Adeosun noted that market liberalisation and the commitment to a level playing field should enhance operators’ efficiency, enabling them to offer competitive pricing choices to the public.

“Some operators have successfully imported PMS into the country, marking the first practical step towards a liberalised market. However, the major challenges still lie in accessing foreign exchange for imports and ensuring a level playing field regarding pump prices,” Adeosun said.

He added, “If marketers are undertaking the financial risk of importing petrol, measures must be in place, in line with the Petroleum Industry Act, to ensure that no one player has an unfair advantage.”

To cushion the effects of new economic realities, MOMAN urged the federal government to engage in the timely, transparent, and visible provision of subsidised transportation to cushion the harsh impacts of subsidy removal.

“The gains from subsidy removal should be invested in the promised palliatives, including subsidized transportation, as well as social investment programs for healthcare, education, and infrastructure development (such as roads, railways, and power),” Adeosun said.

The subsidy, introduced in the 1970s, had kept fuel prices cheap for decades but had become increasingly expensive, costing the government $10 billion last year.
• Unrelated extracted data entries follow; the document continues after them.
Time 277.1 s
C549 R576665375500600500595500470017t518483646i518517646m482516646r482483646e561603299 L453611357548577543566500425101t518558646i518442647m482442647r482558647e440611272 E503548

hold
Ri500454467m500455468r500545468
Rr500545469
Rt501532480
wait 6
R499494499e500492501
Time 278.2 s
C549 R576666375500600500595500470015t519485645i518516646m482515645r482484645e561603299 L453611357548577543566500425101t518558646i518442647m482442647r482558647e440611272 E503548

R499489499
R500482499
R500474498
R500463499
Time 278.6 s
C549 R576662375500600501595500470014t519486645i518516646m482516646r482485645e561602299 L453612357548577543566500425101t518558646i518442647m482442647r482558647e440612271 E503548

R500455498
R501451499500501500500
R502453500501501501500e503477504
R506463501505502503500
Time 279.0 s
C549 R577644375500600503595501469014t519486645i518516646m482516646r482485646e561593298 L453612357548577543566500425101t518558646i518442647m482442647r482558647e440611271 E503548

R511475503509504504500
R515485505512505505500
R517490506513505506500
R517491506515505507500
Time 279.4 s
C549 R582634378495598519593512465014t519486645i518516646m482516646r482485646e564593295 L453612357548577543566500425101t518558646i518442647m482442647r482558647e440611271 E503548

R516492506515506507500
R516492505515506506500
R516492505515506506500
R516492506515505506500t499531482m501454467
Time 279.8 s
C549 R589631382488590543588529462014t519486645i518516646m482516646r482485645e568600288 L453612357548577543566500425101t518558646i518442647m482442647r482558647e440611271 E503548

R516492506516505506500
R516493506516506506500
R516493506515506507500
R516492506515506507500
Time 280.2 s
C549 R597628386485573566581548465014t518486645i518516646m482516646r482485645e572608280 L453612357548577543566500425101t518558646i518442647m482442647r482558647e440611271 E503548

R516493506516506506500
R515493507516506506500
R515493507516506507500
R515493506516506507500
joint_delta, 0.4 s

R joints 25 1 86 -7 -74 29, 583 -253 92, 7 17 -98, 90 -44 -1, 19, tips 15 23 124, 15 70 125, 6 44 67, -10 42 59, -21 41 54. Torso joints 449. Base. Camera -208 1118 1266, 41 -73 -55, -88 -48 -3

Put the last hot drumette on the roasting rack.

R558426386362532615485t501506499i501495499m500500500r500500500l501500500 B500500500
“Subsidy” became a national buzzword in 2012 when the then-President Goodluck Jonathan announced its removal. Petrol prices increased from N65 to N140 per litre and triggered almost two weeks of protests, known as ‘Occupy Nigeria’, causing the government to reverse the decision.

Since ending the subsidy this year, 56 private firms have been licensed to import petrol, and 10 of them are due to start deliveries in the third quarter. The NNPCL had previously been the sole importer of petrol using crude swap contracts.

“Out of these 10, three of them have already landed cargoes, … and others are also indicating interest to import in August and September,” Farouk Ahmed, head of the NMDPRA, said on Monday.

Nigeria imports almost all its refined fuel due to inadequate refining capacity and neglect of existing refineries.

In June, the average daily petrol consumption fell to 48.43 million litres (13 million gallons), down from a daily average of 66.9 million litres in January through May before the subsidy was removed, according to figures from the NMDPRA.

Many analysts and experts, including those of the World Bank, have repeatedly warned the Nigerian government to remove costly petrol subsidies that haemorrhaged government expenditure.

President Bola Tinubu, on day one, said the subsidy was gone, sending the market into a tailspin as prices more than doubled overnight. Since then, many Nigerians have been demanding palliatives and government programmes to cushion the impact.

However, there are concerns that unless properly managed, Nigeria could substitute fuel subsidy with other costly programmes that would have little impact on the people.

With petrol subsidy removed, marketers are being forced to compete on cutting costs and improving efficiency in their operation as demand for petrol declines following the 15 percent hike in prices.